As anyone will tell you, the less a thing costs, the more people will buy it. The IRS estimates driving a car costs $0.52/mile, which means GoZone is cheaper than driving yourself if the trip is a mile and a half long. So demand for GoZone rides would be very high if money were the only cost. Uber and Lyft, GoZone’s free-market counterparts deal with this by dynamically pricing rides. Want to go from Dallas to Denton just as all the bars let out? They’ll “surge charge” you, to the tune of potentially hundreds of dollars. Because GoZone is public transit, it cannot surge charge you money. So it surge charges you time.

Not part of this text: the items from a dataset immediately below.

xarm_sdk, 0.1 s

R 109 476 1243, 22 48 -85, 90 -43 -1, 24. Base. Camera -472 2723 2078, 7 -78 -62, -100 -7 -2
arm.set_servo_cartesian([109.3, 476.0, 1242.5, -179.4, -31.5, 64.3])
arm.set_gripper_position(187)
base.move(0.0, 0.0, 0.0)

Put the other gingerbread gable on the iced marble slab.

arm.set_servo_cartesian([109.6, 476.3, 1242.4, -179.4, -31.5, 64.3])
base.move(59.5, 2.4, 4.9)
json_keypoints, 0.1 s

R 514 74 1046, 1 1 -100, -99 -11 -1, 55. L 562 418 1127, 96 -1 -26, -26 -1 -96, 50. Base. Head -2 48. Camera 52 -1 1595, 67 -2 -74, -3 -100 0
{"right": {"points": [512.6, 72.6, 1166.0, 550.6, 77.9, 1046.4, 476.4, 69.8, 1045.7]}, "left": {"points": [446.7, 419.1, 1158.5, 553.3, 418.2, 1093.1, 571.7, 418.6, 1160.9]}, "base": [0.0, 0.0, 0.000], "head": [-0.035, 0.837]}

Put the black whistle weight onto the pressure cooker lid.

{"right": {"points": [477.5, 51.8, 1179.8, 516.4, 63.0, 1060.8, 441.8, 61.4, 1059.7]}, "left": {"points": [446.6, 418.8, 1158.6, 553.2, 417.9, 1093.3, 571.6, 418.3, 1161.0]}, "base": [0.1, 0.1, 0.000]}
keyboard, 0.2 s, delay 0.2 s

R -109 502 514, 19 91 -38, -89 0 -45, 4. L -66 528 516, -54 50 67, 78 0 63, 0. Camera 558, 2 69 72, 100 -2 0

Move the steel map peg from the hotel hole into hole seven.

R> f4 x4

In the same way that it might “take” $80 to fill your tank, waiting for a ride “takes” time. Both are limited resources that people looking to get places spend to do so. Whereas Uber surges costs to dissuade people from riding, GoZone simply surges wait times. If you book a GoZone during peak times you may be given a projected wait time of 30 minutes, which is a cost to the rider. Or, like one Denton RC reporter, you may be given a wait time of 10 minutes that is not kept, with no contact from your driver, until you book a Lyft nearly 40 minutes later. GoZone’s internal dashboard shows that from September 2021 to January 2022, 165,000 requests were made. Of those, 49,000, or 30%, were not accepted by riders, cancelled by riders, or rejected by Gozone due to lack of capacity. And this is inevitable.
These time costs, the rejected rides, the cancelled rides, are the way that GoZone manages demand. If you doubled GoZone’s funding, doubled the number of vans on the road, the number of drivers working for low wages with no benefits, people would get places on time without dropped rides for a few days, maybe a few weeks. But word would spread “GoZone is actually good now!” “I took it yesterday and I barely waited at all!” And demand would rise again, until the service was back to being bad for everyone. Up to an absurd investment in GoZone, $1.50 on demand rides will always have a long wait time, because that wait time is the cost a rider pays in place of a market priced ride.
Compare this to the effect of doubling the number of buses on the road (if the investment is used wisely) – wait times would fall. Riders would get places faster. Buses could go more places. Because buses carry so many people, and can allow transfers, a network can be built. Adding a new bus to the road represents an increase in freedom for riders. Free to wait less, free to go more places. And this capacity is not absorbed by a new rider coming along. There’s space for everyone on a bus.
The caveat, of course, is that Denton’s bus network is not very well designed, but that is fixable. The basic economics of supply and demand that ruin GoZone are not.